Ford Ranger XL not shying away from its fancier siblings

There is plenty to like about this bakkie despite the absence of a Wildtrak sticker and V6 engine.

As media, we are always offered the top-of-the-range model derivatives to drive. The manufacturers want to showcase all their new technology and features on offer and I get it.

But in a rather refreshing U-turn, The Citizen Motoring can proudly announce that we have been given a very basic spec Ford Ranger XL 4×2 Double Cab to live with for the next three months. Bakkies have become very expensive and it is guaranteed that there will be lots of action at the lower end of the price list.

Will we be able to survive without a Wildtrak sticker? Or a 3.0-litre V6 turbodiesel engine mated to a state of the art 10-speed gearbox?

How will we cope when the doors don’t unlock when we approach our Ranger XL? Have we forgotten how to put a key in the ignition to start a vehicle?

I have actually almost forgotten how to do that to be honest, but I am sure I will figure it all out again.

Ford Ranger XL spec not so basic

Basic spec in Ford Ranger talk is anything but basic and our Ranger XL still offers the likes of a large 10.1-inch large touchscreen in the centre stack.

It also has a fully digital instrument panel featuring Ford’s latest SYNC 4A system. This comes ready with its voice-activated communications, entertainment, and information systems.

Ford Ranger XL
We plan to put the Ford Ranger’s towbar to good use. Picture: Mark Jones

There is an embedded factory-fitted modem which allows connectivity on the go when linked with the FordPass App.

This is a cool to have app enabling remote start, vehicle status check and health alerts. Plus the digital owner’s manual and remote lock and unlock functions via your cell phone.

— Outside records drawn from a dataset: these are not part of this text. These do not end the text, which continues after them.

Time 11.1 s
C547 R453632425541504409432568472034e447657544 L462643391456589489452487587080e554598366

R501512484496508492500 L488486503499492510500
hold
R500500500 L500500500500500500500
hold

On the outside you have that new “Ford Truck” look that has won over many bakkie fans. This new Ranger has also grown in length and width by 50 mm. It feels big, and it is.

ALSO READ: New Ford Ranger gives Toyota Hilux workhorses food for thought

For the off-road guys, which I am not, the front wheels have been moved forward by 50 mm for a better approach angle and outboard for better off-road articulation, both of which improve the off-roading experience it is said.

I am betting the same improved feeling will apply to the on-road experience. I plan to test this aspect of our Ford Ranger XL in a bit more detail.

It will include some heavy duty towing, but for now, I am still running on my first tank of diesel. So far, all I have managed to do is lug my mountain bike to the local park for an out ride with mates.

Ford Ranger XL
Don’t underestimate the single turbo just because the badge is blank. Picture: Mark Jones

Plenty of oomph

On paper the new 2.0-litre single turbodiesel engine mated to a six-speed auto box makes only a little more power (from 118 kW to 125 kW) and torque (from 385 Nm to 405 Nm) compared to the previous generation 2.2-litre model.

But I can confidently say that this is one aspect of our Ranger XL that is not in debate. When we ran the more upmarket XLT with this same 2.0-litre single turbo engine at Gerotek earlier this year, we were blown away by the numbers.

The Ford Ranger XL 4×2 Double Cab AT comes in at R563 500. Included is a standard four-year/120 000 km warranty, four-year/unlimited distance Roadside Assistance and five-year/unlimited distance corrosion warranty.

What is not included are the service or maintenance plans. Here you have the option of purchasing service or maintenance plans up to eight years or 165 000 km. The warranty can be extended up to seven-years or 200 000 km.